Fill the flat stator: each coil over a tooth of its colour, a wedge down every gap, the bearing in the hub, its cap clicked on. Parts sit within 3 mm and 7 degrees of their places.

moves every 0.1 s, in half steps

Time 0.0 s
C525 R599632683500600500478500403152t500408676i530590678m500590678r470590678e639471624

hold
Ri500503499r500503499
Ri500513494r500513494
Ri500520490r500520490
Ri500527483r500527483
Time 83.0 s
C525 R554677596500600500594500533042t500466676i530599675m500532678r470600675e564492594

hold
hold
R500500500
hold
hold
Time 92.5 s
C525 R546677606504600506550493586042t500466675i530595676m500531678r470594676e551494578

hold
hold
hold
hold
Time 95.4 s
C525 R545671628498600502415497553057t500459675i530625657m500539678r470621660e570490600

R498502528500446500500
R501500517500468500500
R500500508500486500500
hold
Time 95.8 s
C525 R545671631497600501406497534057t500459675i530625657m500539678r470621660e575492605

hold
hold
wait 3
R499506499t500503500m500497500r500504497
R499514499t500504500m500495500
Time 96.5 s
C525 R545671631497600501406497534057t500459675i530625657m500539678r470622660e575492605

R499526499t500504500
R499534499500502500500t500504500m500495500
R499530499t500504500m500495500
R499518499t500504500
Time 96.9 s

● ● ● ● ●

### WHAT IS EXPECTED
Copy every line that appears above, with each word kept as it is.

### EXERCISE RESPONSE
Fill the flat stator: each coil over a tooth of its colour, a wedge down every gap, the bearing in the hub, its cap clicked on. Parts sit within 3 mm and 7 degrees of their places.

moves every 0.1 s, in half steps

Time 0.0 s
C525 R599632683500600500478500403152t500408676i530590678m500590678r470590678e639471624

hold
Ri500503499r500503499
Ri500513494r500513494
Ri500520490r500520490
Ri500527483r500527483
Time 83.0 s
C525 R554677596500600500594500533042t500466676i530599675m500532678r470600675e564492594

hold
hold
R500500500
hold
hold
Time 92.5 s
C525 R546677606504600506550493586042t500466675i530595676m500531678r470594676e551494578

hold
hold
hold
hold
Time 95.4 s
C525 R545671628498600502415497553057t500459675i530625657m500539678r470621660e570490600

R498502528500446500500
R501500517500468500500
R500500508500486500500
hold
Time 95.8 s
C525 R545671631497600501406497534057t500459675i530625657m500539678r470621660e575492605

hold
hold
wait 3
R499506499t500503500m500497500r500504497
R499514499t500504500m500495500
Time 96.5 s
C525 R545671631497600501406497534057t500459675i530625657m500539678r470622660e575492605

R499526499t500504500
R499534499500502500500t500504500m500495500
R499530499t500504500m500495500
R499518499t500504500
Time 96.9 s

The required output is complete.